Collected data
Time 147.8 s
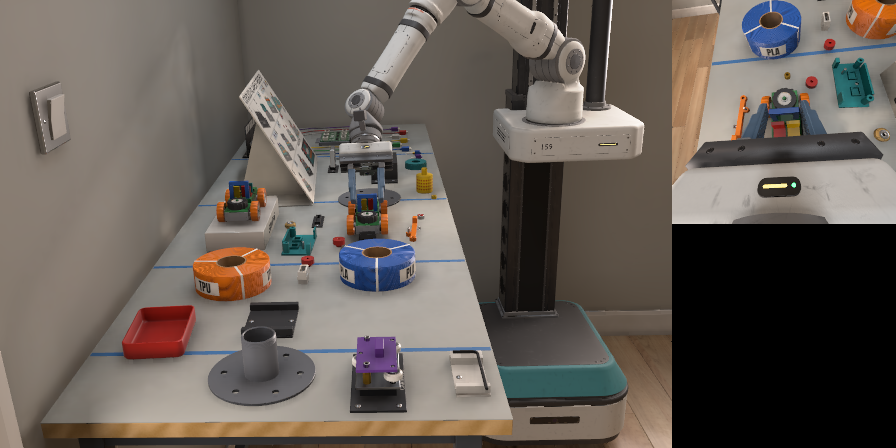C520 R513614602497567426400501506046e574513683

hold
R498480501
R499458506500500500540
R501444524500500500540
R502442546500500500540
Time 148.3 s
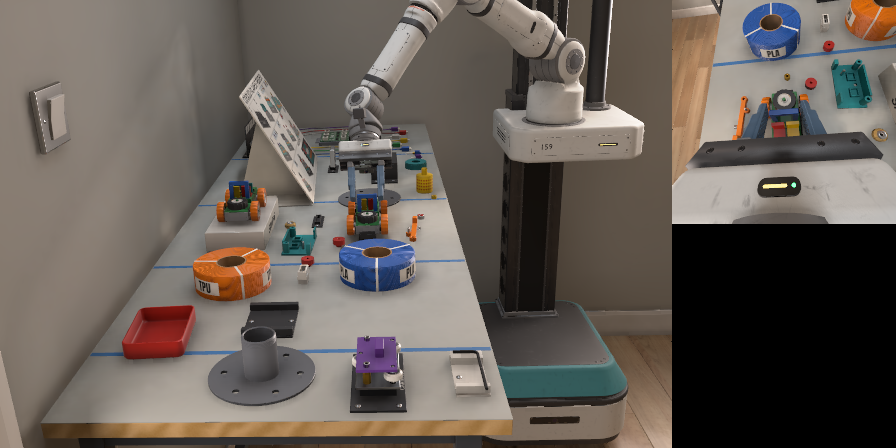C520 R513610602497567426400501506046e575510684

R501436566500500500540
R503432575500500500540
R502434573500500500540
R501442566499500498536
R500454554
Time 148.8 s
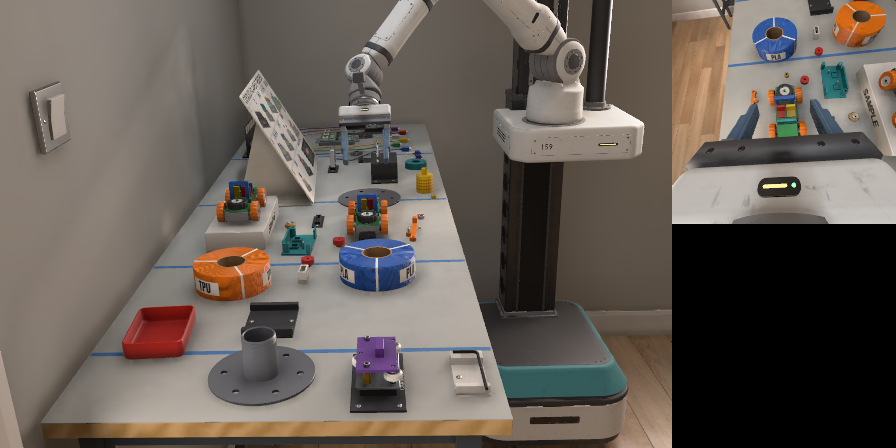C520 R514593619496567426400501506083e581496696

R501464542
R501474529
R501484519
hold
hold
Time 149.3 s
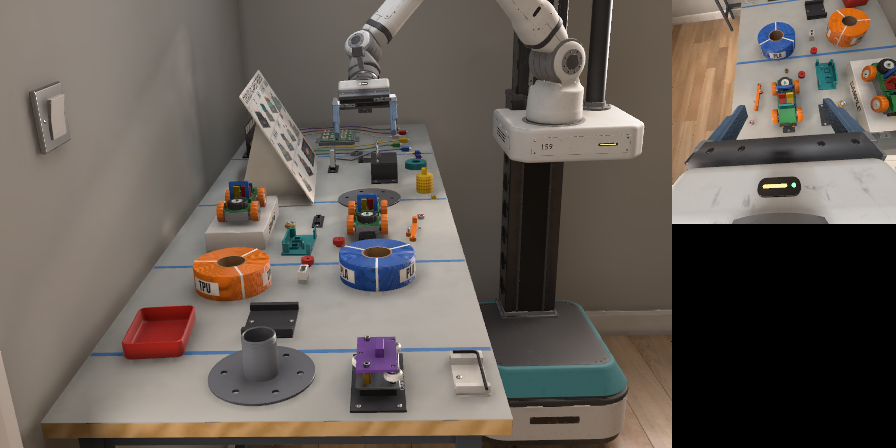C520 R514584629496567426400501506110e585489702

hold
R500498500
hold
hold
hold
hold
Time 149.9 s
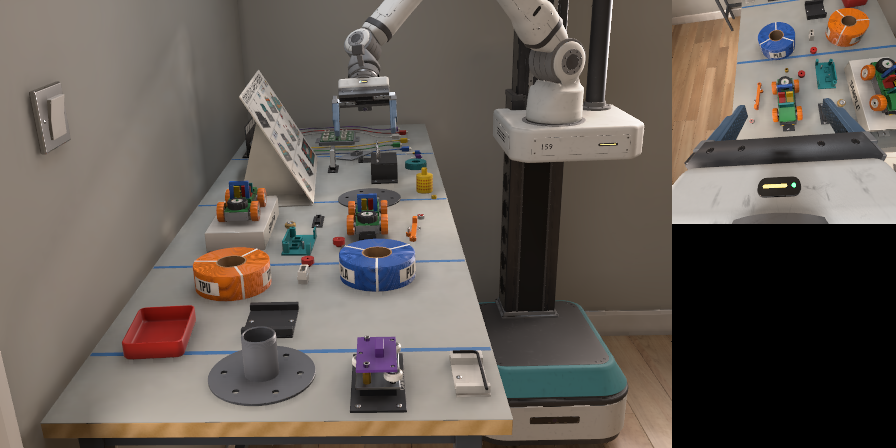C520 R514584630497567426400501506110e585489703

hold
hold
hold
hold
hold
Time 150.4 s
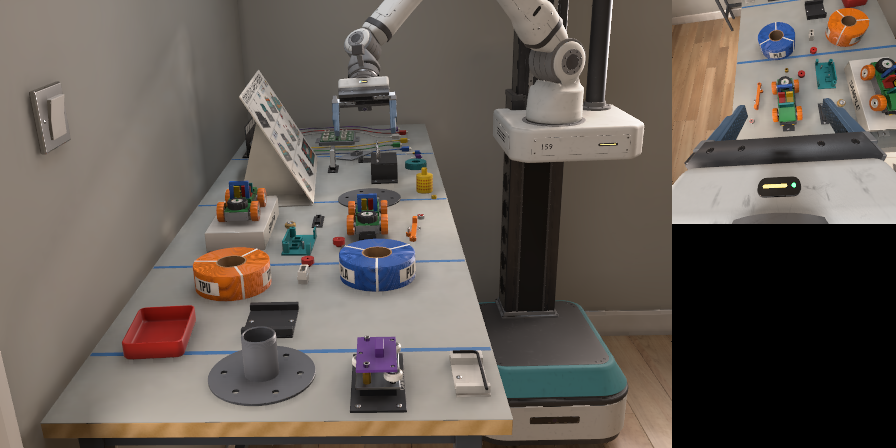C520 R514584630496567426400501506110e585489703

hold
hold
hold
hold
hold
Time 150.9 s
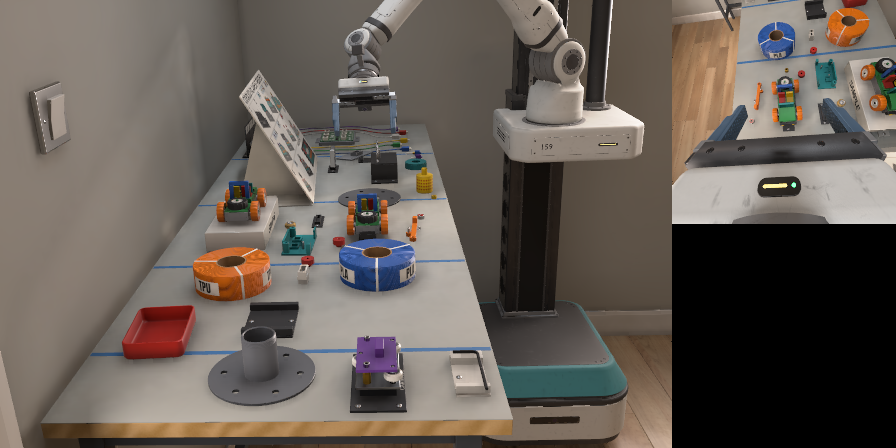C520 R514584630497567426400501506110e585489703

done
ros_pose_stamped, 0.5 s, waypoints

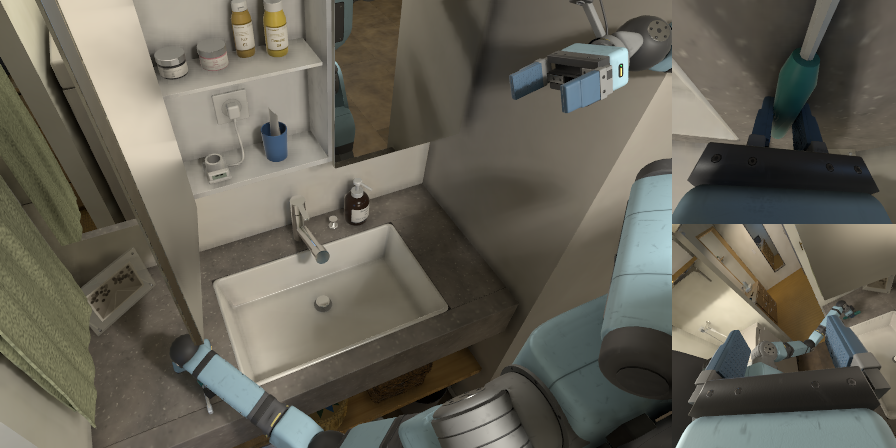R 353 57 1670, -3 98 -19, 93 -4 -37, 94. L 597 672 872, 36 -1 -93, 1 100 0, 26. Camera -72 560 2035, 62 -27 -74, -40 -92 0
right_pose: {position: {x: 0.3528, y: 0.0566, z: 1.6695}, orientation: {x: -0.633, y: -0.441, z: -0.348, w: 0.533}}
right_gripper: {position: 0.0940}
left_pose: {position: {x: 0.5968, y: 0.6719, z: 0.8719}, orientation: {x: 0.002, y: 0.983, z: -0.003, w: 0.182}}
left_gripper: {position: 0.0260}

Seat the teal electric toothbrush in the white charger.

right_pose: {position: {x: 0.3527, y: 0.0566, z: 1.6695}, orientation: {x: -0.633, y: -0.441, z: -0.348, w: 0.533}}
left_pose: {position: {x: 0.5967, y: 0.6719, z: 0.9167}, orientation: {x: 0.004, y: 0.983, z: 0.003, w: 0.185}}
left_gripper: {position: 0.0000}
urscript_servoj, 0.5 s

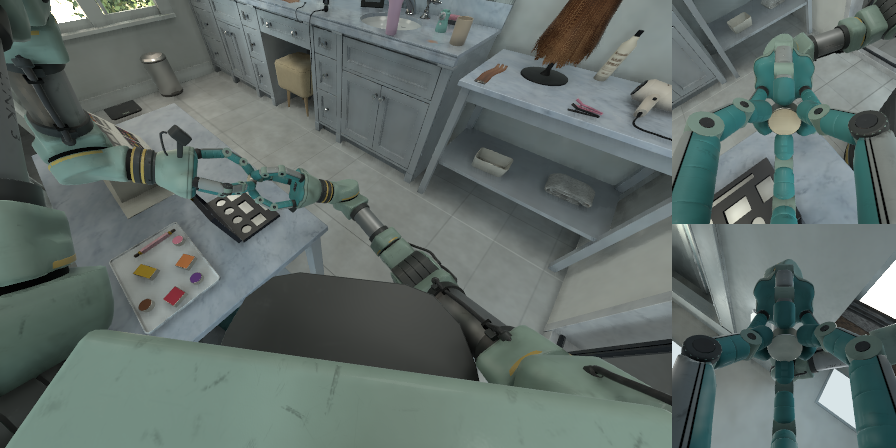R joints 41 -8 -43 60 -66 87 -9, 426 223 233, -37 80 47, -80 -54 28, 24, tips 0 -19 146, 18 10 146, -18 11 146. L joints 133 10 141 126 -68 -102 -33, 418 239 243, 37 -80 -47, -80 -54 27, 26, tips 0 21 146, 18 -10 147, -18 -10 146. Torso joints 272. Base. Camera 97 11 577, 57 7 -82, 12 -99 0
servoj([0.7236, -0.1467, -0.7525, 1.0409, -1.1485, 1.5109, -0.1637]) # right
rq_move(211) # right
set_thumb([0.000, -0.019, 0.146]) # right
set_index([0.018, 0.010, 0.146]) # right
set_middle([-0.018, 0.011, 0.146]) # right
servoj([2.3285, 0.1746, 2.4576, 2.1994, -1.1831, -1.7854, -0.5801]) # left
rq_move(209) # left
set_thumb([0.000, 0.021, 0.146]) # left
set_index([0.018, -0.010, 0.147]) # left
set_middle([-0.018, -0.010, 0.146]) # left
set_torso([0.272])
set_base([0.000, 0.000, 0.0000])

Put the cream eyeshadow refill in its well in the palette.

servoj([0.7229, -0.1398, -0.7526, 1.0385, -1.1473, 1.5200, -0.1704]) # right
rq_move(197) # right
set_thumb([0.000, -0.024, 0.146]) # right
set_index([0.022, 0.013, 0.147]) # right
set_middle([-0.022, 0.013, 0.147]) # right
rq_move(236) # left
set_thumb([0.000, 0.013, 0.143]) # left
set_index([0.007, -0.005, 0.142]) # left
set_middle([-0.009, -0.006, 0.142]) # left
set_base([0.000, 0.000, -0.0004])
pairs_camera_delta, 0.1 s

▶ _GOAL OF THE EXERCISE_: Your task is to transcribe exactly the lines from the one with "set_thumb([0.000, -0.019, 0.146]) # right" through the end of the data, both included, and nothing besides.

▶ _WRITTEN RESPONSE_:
set_thumb([0.000, -0.019, 0.146]) # right
set_index([0.018, 0.010, 0.146]) # right
set_middle([-0.018, 0.011, 0.146]) # right
servoj([2.3285, 0.1746, 2.4576, 2.1994, -1.1831, -1.7854, -0.5801]) # left
rq_move(209) # left
set_thumb([0.000, 0.021, 0.146]) # left
set_index([0.018, -0.010, 0.147]) # left
set_middle([-0.018, -0.010, 0.146]) # left
set_torso([0.272])
set_base([0.000, 0.000, 0.0000])

Put the cream eyeshadow refill in its well in the palette.

servoj([0.7229, -0.1398, -0.7526, 1.0385, -1.1473, 1.5200, -0.1704]) # right
rq_move(197) # right
set_thumb([0.000, -0.024, 0.146]) # right
set_index([0.022, 0.013, 0.147]) # right
set_middle([-0.022, 0.013, 0.147]) # right
rq_move(236) # left
set_thumb([0.000, 0.013, 0.143]) # left
set_index([0.007, -0.005, 0.142]) # left
set_middle([-0.009, -0.006, 0.142]) # left
set_base([0.000, 0.000, -0.0004])
pairs_camera_delta, 0.1 s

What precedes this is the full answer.